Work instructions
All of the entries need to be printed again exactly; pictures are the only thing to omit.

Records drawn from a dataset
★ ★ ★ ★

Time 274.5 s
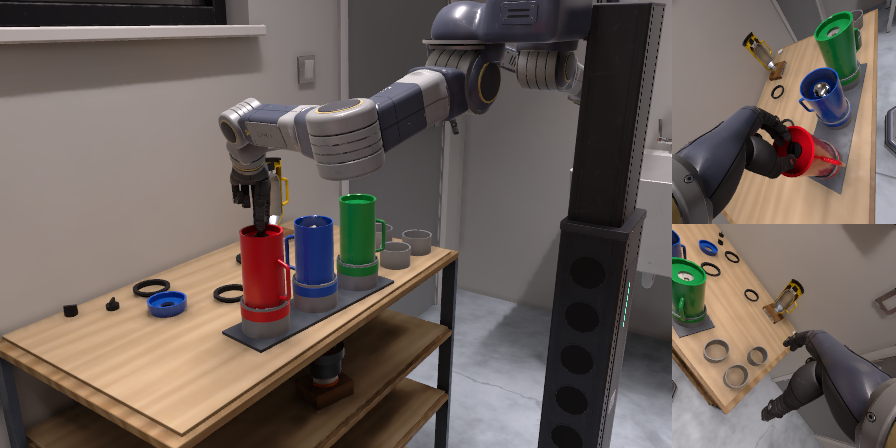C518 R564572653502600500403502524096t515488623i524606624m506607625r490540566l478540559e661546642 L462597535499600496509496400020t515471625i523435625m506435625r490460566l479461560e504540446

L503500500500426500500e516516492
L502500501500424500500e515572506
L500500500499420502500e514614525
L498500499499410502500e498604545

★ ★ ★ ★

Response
Time 274.5 s
C518 R564572653502600500403502524096t515488623i524606624m506607625r490540566l478540559e661546642 L462597535499600496509496400020t515471625i523435625m506435625r490460566l479461560e504540446

L503500500500426500500e516516492
L502500501500424500500e515572506
L500500500499420502500e514614525
L498500499499410502500e498604545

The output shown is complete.